En revanche, la pensée systémique appliquée aux nouvelles entreprises nous rappelle que les entreprises opèrent dans des ensembles complexes de systèmes vivants et non vivants imbriqués, y compris les marchés et les chaînes d’approvisionnement ainsi que les systèmes naturels. Ces systèmes naturels peuvent aller de l’atmosphère à une zone humide, en passant par le système immunitaire d’un enfant. N’oubliez pas que la pensée systémique peut être appliquée aux nouvelles entreprises, que celles-ci vendent des produits ou fournissent des services. S’il s’agit d’une entreprise de services, la pensée commerciale conventionnelle peut occulter le fait que la prestation de services implique des technologies de l’information, notamment du matériel, des logiciels, des serveurs et une consommation d’énergie (chauffage et climatisation). Les entreprises de services peuvent utiliser des immeubles de bureaux, avoir des employés qui se rendent quotidiennement au bureau et fournir des services en utilisant des flottes de camions. Ainsi, les entreprises de services et leurs chaînes d’approvisionnement connexes peuvent également bénéficier de l’application de la pensée durable et de la pensée systémique. En résumé, toute entreprise se situe au sein de systèmes naturels et commerciaux qui peuvent être influencés par la portée directe ou indirecte de ses activités, et est de plus en plus secouée par ces changements.

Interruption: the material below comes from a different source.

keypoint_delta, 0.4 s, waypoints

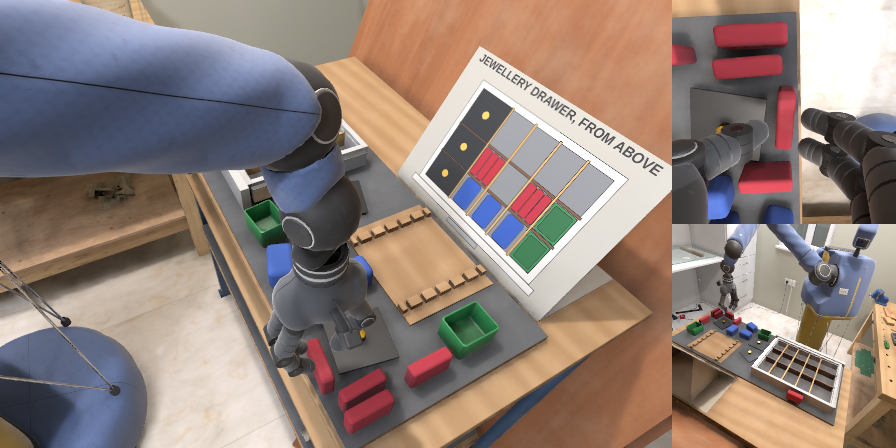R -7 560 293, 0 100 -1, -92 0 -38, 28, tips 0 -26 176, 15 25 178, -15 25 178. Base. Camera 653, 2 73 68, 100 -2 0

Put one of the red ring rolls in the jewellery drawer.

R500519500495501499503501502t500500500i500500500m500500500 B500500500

L’adoption d’une perspective systémique nous rappelle que nous avons l’habitude de considérer les entreprises en termes d’unités distinctes avec des frontières claires entre elles. Nous oublions que ces frontières existent principalement dans notre esprit ou en tant que constructions juridiques. Par exemple, nous pouvons considérer une entreprise ou une société comme une entité distincte. Par extension, nous percevons une frontière entre l’entreprise et ses fournisseurs et clients. Pourtant, les recherches suggèrent que les innovations commerciales les plus réussies découlent d’activités qui dépassent les limites des catégories. Ainsi, si la carte mentale d’une personne impose des frontières, les options peuvent être inutilement limitées. En fait, étant donné la prédominance de la pensée linéaire dans le monde des affaires, la pensée systémique peut vous donner un avantage sur votre concurrent plus étroitement ciblé. Votre concurrent orienté linéairement peut viser des améliorations incrémentielles des processus existants et ne pas investir dans la recherche et le développement d’objectifs à plus long terme, puis être surpris par des innovations imprévues dans l’industrie. Cependant, parce que vous percevez les systèmes plus larges dans lesquels l’entreprise est intégrée, vous pouvez anticiper les opportunités et être prêt à agir. Non seulement la vision systémique élargie offre davantage d’opportunités, vous permettant d’adapter vos compétences, mais elle peut également produire des résultats qui répondent mieux aux besoins des clients et des employés, de votre communauté et de vos actionnaires.
En d’autres termes, la pensée systémique vous demande de voir la situation dans son ensemble, ce qui, à son tour, ouvre de nouvelles possibilités. Examinons de plus près la vision systémique par le biais d’une analogie. Lorsque vous imaginez une rivière, que voyez-vous ? Une ligne sinueuse sur une carte ? Un lieu de pêche préféré ? Ou l’eau tumultueuse et impétueuse elle-même ? Incluez-vous les zones humides et leur faune, visible et microscopique ? Voyez-vous les communautés humaines qui vivent le long de l’eau ? Voyez-vous les points d’arrivée ultimes des flux d’eau – les estuaires, les deltas et la mer ? Comprenez-vous le cycle de l’eau depuis l’océan jusqu’à l’évaporation, en passant par la pluie dans les montagnes qui régénère les eaux d’amont de la rivière ? En d’autres termes, voyez-vous le fleuve comme ses composants ou comme un système vivant intégré ?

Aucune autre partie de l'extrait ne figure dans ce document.